A good look at mathematical models focusing mainly at the synapse and neuron level. The math came a little fast and furious for my 30+ years antique math training.

von Ivy T

Oct 26, 2017

I'm a professor in psychiatry with a background in clinical psychology. I conduct clinical research to understand the neural mechanisms involved in psychiatric diseases. I found the course very informative and covers topics in computational neuroscience that are critical to further my research in the computational direction.
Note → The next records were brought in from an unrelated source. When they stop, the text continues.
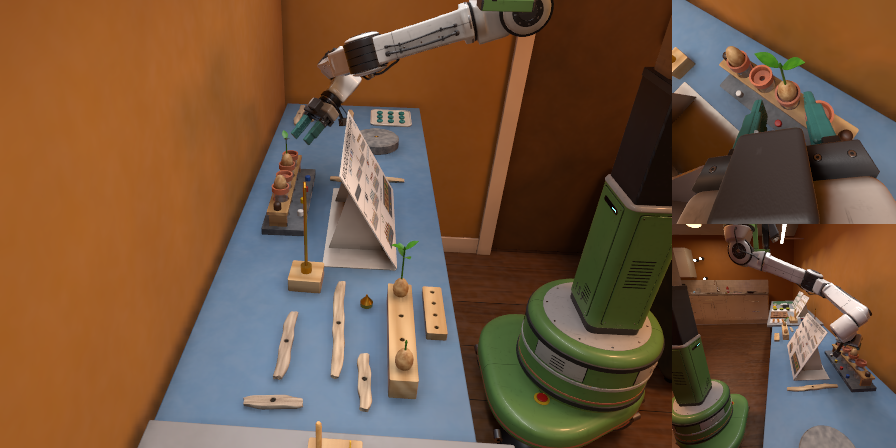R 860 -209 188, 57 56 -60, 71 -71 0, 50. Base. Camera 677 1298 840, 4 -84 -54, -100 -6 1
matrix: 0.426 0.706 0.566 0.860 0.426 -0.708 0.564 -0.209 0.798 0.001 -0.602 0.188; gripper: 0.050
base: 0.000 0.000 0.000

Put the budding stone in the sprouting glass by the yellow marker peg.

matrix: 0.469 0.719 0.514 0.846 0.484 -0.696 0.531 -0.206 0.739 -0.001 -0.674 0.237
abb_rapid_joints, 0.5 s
The course involves a moderate amount of math, which is absolutely necessary to understand the materials. For someone like me who did calculus more than 20 years ago (i.e., rusty), I often found the explanation of the math too fast. I had to pause the videos multiple times to digest the formulas and re-watch some videos to get a true understanding of the materials in order to complete the quizzes successfully (especially in later weeks as the concepts get more advanced). The supplementary tutorials by Rich Pang are extremely helpful. He talks at a slower pace, allowing time for you to think along the way. He is also very good at helping you to get an intuitive understanding of the complex concepts. I would recommend watching Rich's tutorials before watching the lecture videos. That way, you would understand the lectures more readily.
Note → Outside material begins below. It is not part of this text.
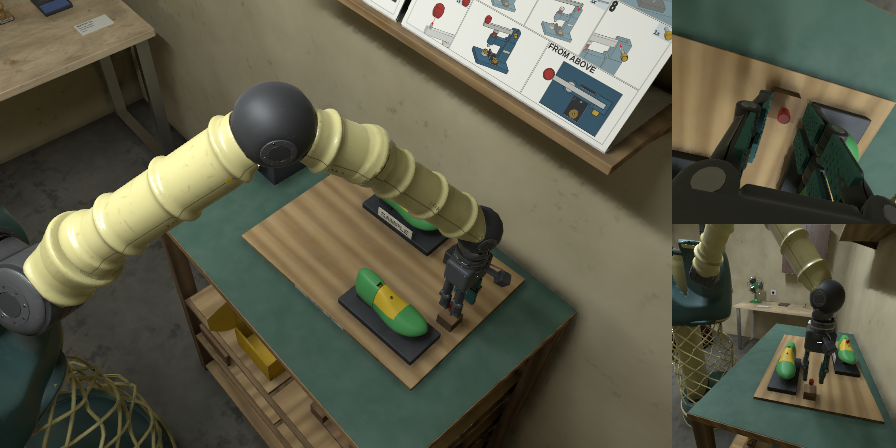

The quizzes are overall well designed and helpful in terms of facilitating the consolidation of your understanding of the concepts and methods covered in that particular week. I don't know if it's just me. I tended to spend a lot more time than the estimated time (e.g., 3 hours instead of 1 hour) to complete and pass a quiz (especially later ones that involve more Matlab programming).
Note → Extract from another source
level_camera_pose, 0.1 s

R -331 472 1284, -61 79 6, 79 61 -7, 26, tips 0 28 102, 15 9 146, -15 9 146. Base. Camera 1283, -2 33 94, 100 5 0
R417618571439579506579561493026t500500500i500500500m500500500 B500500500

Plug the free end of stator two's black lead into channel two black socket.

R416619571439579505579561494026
Overall, I found this course very useful and overall well constructed.

von Gustavo S d S

Nov 15, 2016

Learnt concepts about Neural Networks, Supervised / Unsupervised / Reinforcement Learning. Covers topics about Information Theory, Statistic and Probability. Matlab / Python assignments.

von Claudio G

May 22, 2018

I have really liked this course,but there is a lot of statistics I didn't expect to find at the beginning. Ihave given me exactly the flavor of what Computational Neuroscience is and what are the field of applications, which are REALLY interesting. Honestly I have found a bit too condensed the part regarding the description of "cause" and all the related statistic stuff which I think should deserve some 1 or 2 videos with solved problems. All summed up, I think this course is really worth of taking. Best regards to the professors and to the mentors and to those who have given me a lot of help with their posting on the forum. Their doubts and the relative answers have really been enlightening for driving me towards a better understanding of the matter. Thank you to all of you.

von Diego J V (

Feb 20, 2017

This course serves as a nice introduction to the field of computational neuroscience. However, at some points, more than basic knowledge of differential equations and probability & statistics is needed.

von Serena R

Aug 31, 2017

I found this course helpful and inspiring for my research activity. I suggest it to anyone who has basic mathematical skills.

von Renaldas Z

Jun 30, 2017

Great course, if a little bit outdated today.

von Víthor R F

Mar 10, 2018

Many of the lectures do not make a plenty of sense relative to their quizzes. The lectures are rather theoretical and the quizzes are rather practical. Also, one of the professors have better didactics than the other. Either way, it was quite an adventure (my hat almost didn't survive).

von Akshay K J

Aug 17, 2017

Overall - A good introductory course. But the last week, reinforcement learning and neural networks, could have involved programming questions.